If you dread making cold calls, you’re not alone. I mean, who doesn’t? But the good news? You don’t have to.
Not anymore. LinkedIn has changed the game as far as getting in touch with people you don’t yet know. Picking up the phone still has its merits, but it’s not the best way of introducing yourself. LinkedIn’s messaging feature allows others to get to know you first, on their own terms, which is preferable to pretty much everyone. If you craft a well-written message, you can use it to connect with like-minded individuals and potential business opportunities. Here’s how.
Like anything else, in order for your use of LinkedIn to be effective, you have to go about it the right way. If you rush in too fast, if you say the wrong thing — your efforts won’t be successful. I know you’re in a hurry. Your time is precious. But we’re all staring down deadlines and working as hard as we can to move our businesses forward.
Here’s the truth. If you’re unable to take the time to word your inquiry correctly, don’t bother sending one at all. It won’t work. The busiest people know how to reach out to others to grow their business.
I receive inquires via LinkedIn frequently, sometimes three or four times a day. I’m always happy to hear from people who are genuinely trying to connect with me. In fact I’m eager to reply to them. On the other hand, I receive plenty of messages that are totally ineffective. If you cut corners, if you’re lazy — what do you really expect is going to happen?
Here are a few tips.
1. Flattery always works.
You will be amazed how far it gets you. Study up on the person you want to message. Take the time to understand his or her business. Then comment on it. Consider explaining how the individual has inspired you or what you admire about him or her. Just a few words — any sort of acknowledgement really — go a long way.
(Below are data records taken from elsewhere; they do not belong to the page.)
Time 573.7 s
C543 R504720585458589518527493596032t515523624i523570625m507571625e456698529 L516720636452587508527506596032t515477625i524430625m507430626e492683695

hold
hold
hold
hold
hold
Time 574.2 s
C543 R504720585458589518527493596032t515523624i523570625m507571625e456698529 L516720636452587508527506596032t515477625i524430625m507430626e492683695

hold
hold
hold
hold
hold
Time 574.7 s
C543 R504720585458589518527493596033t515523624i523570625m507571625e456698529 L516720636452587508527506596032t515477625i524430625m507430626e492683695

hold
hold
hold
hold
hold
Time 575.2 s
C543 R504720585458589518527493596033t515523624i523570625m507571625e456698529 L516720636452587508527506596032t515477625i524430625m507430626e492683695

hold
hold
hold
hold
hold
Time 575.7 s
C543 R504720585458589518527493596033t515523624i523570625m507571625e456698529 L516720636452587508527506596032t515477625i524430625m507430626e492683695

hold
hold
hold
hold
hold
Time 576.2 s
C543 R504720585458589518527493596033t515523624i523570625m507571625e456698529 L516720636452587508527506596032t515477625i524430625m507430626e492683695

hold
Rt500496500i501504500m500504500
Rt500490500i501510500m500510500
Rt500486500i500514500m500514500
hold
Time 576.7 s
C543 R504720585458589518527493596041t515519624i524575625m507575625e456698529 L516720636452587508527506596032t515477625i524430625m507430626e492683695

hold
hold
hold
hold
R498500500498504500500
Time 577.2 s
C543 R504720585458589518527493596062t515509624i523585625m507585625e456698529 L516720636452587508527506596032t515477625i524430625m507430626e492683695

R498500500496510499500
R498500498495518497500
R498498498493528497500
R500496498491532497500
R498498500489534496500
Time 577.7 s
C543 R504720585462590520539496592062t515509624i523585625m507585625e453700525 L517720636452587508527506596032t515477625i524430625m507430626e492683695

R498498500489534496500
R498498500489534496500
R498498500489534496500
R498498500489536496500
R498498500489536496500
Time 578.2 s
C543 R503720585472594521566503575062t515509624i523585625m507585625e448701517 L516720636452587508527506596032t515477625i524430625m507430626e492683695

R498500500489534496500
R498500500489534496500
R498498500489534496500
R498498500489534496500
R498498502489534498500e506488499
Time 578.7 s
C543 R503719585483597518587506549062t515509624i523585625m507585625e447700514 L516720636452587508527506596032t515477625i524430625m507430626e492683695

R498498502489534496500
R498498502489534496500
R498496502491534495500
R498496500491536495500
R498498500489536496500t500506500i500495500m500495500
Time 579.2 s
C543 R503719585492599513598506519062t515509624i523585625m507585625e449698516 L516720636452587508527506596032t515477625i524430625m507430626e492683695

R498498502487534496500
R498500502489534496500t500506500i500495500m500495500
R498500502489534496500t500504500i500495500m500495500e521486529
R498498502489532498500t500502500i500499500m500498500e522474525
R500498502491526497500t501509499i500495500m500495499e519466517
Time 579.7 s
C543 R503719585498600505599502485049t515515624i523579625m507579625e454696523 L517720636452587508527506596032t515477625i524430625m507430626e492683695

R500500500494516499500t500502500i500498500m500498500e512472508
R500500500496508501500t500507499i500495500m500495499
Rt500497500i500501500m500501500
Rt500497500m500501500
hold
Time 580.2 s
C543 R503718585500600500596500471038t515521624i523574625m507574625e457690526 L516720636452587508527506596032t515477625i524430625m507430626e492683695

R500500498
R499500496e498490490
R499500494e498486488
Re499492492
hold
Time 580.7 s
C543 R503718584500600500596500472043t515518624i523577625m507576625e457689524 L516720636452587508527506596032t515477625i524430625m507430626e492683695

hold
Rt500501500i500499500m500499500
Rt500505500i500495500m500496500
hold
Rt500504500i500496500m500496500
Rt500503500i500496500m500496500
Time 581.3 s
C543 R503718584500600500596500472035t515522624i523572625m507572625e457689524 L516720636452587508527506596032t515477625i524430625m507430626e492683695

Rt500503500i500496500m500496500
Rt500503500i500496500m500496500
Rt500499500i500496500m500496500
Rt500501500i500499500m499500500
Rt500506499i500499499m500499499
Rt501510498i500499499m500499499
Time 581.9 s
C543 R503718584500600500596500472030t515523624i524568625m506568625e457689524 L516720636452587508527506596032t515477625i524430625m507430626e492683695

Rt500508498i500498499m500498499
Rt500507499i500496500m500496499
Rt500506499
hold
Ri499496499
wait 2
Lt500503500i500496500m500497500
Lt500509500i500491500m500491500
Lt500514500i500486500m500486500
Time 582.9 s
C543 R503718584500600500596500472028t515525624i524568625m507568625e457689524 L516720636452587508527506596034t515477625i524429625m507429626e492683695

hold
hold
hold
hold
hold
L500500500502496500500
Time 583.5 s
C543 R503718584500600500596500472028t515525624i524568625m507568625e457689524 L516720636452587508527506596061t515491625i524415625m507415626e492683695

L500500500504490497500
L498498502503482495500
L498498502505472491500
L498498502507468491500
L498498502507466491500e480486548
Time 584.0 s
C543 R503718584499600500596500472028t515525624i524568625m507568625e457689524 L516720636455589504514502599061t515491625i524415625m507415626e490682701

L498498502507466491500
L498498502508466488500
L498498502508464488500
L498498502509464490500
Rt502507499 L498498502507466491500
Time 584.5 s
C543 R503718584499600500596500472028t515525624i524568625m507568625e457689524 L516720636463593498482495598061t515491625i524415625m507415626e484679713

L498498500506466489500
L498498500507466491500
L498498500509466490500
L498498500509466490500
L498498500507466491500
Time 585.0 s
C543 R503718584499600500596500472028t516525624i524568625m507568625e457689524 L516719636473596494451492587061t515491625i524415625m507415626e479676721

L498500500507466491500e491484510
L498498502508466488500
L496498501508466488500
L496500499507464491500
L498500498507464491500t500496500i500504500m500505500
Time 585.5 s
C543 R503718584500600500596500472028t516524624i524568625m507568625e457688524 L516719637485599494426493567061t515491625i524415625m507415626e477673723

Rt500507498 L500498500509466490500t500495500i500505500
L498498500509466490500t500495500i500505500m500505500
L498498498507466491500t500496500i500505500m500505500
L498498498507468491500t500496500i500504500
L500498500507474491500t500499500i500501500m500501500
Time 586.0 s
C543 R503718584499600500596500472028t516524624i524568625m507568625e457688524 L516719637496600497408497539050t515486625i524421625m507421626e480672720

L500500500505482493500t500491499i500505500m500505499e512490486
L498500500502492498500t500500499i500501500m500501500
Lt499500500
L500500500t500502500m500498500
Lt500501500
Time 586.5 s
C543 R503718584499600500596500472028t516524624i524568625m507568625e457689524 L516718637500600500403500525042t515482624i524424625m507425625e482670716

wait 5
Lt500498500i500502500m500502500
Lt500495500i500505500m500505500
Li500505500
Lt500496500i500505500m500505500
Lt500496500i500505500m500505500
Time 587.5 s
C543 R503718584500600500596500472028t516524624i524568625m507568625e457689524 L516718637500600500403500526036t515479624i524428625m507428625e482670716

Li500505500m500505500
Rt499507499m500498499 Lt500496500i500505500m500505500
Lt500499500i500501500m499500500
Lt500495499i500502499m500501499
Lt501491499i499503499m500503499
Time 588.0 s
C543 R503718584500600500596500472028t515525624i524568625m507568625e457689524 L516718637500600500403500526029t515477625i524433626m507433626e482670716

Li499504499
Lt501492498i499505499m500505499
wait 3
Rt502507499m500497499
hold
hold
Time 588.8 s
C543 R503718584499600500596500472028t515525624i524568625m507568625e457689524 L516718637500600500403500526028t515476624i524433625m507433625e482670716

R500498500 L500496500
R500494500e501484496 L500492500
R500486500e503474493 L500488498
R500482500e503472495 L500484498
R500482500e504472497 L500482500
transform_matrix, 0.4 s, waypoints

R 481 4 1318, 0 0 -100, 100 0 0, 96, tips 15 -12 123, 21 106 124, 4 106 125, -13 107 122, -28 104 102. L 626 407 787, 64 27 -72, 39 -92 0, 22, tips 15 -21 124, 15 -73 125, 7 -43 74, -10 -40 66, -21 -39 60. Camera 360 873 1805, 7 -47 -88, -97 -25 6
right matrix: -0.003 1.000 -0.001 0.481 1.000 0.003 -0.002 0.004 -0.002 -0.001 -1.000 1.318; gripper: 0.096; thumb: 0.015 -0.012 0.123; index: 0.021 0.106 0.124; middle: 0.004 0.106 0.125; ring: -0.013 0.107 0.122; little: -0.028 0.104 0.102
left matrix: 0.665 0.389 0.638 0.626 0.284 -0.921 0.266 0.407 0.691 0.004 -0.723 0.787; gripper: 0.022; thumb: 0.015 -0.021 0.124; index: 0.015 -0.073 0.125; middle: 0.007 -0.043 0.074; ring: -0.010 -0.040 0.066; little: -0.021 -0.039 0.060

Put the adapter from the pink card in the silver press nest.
I cannot tell you how many times I have reached out to people who don’t know me with a little flattery. It works. It cracks open the door.
2. Do not spam.
Every once in a while, I receive a request from someone who does not know what I do for living. It’s blatantly obvious this person has not done his or her homework. I delete these messages right away. I don’t get it.
3. Do not copy multiple people.
It’s impersonal. And reveals you to be lazy. First impressions are everything. No one is trying to start up a conversation with multiple people they don’t know on LinkedIn.
4. Keep it short.
I don’t know you yet. If you write a lengthy saga about your life, the result is that I feel like you don’t value my time. That’s a non-starter. It’s better to try to establish a relationship first. Give the individual the opportunity to want to know more about you. Pique their interest.
5. Keep your profile up to date and looking good.
The first thing the person you contact is going to do is check out your page. So it better look fresh!
6. Don’t make your pitch right off the bat.
It’s tempting to include a link to your webpage or some other external link, but I advise waiting until you get an initial response. You’re simply trying to move too quickly otherwise. Sometimes I’m even a little surprised. Most of us know confidential information can put us in an uncomfortable situation. In fact, some people won’t want to engage until there are some protections in place.
7. Asking for more information and / or clarification is always a good idea.
Let’s say you’re trying to get in touch with the right person at a company. Asking around with the intent of identifying that person makes sense. Asking about how the company’s processes work is also appropriate. These questions are easy to answer. On the whole, I find people want to be helpful. So make it easy for them.
It’s easier than ever to network online, but it’s still all about effort and intention. Use these tips to make the most of our increasing interconnectedness. And breathe a little easier. Because cold calling is old school. None of us have to fear it anymore.